Re: Filtering HTML files with mod_proxy and mod_perl

Posted by darren chamberlain <da...@boston.com>.
Alvar Freude (af_lists@assoziations-blaster.de) said something to this effect:
> Hi,
> 
> I want to create a service which filters HTML files like this: 
> http://www.a-blast.org/web-blast.html ==> 
> http://www.a-blast.org/web-blast.plx?url=http://www.nsa.gov/programs/employ/
>
> The user should enter a proxy in his Browser config, e.g.
> superproxy2000.here.org:7777, and after this he can surf through the web
> and gets filtered files.
> 
> Is this possible with mod_perl and md_proxy?

This is what mod_proxy does on its own, no mod_perl needed.

If you wanted to do it in "pure" mod_perl (no mod_proxy), write a 
TransHandler similar to the ones listed in chapter 7 of the Eagle book,
pp 368 - 381 (pp 372 - 373, for example, is an anonymoizing proxy, and
pp 374 - 381 is an ad-blocking proxy). This chapter is available on the
web in its entirety at http://www.modperl.com/book/chapters/ch7.html.

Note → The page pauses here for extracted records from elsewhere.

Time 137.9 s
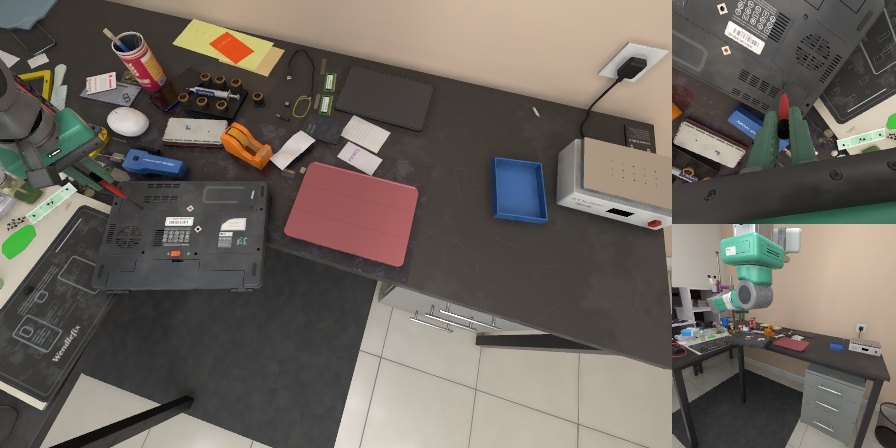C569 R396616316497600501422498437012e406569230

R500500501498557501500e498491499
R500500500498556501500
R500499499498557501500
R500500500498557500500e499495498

Pretty simple, all in all.

(darren)


-- 
Think like a man of action, act like a man of thought.

Re: Filtering HTML files with mod_proxy and mod_perl

Posted by Wim Kerkhoff <wi...@netmaster.com>.
Cool!

I'll probably use that if I do a next version of my filter, and if I want to
manipulate the content based on the content type, the host that is requesting
it, etc.  Right now, I'm just using it as the proxy server on my LAN, so that
only those who now a password can surf.  If they can't, the handler prints out
a login form so that they can login for 30 minutes or whatever.  Eventually,
I'll hook this into a database, so that websites can be inserted, categorized,
and rated.  I'm using IPC::Cache right now to store login data and everything
is fast.  The user doesn't really notice any performance hits, but I'm scared
of when I have 200 people surfing at once, and every request has to be
validated against a database.

On 20-Jul-2000 Alvar Freude wrote:
> Hi,
> 
>> If you find a way to do it with Apache::Proxy, let the list know.
> 
> I am sure it will work with the example given by Darren.
> 
> If i checked it I think I'll create a small module and can spread it.
> 
> 
>> One of the major reasons I went this route over something like the examples
>> in
>> the mod_perl book, was speed.  Downloading big files using the examples book
>> was slow, as apache first gathers the content up into a variable (where you
>> can
>> do your regular expressions or whatever manipulating), then sent it to the
>> browser.  You would need a lot of memory in this situation.
> 
> yes, but if you use a subroutine which handles the incoming chunks, you
> can pass the file emmediatly. See
> http://theoryx5.uwinnipeg.ca/CPAN/data/libwww-perl/lwpcook.html at the
> bottom :)
  

Regards,

Wim Kerkhoff, Software Engineer
NetMaster Networking Solutions
wim@netmaster.com

Re: Filtering HTML files with mod_proxy and mod_perl

Posted by Alvar Freude <al...@merz-akademie.de>.
Hi,

> If you find a way to do it with Apache::Proxy, let the list know.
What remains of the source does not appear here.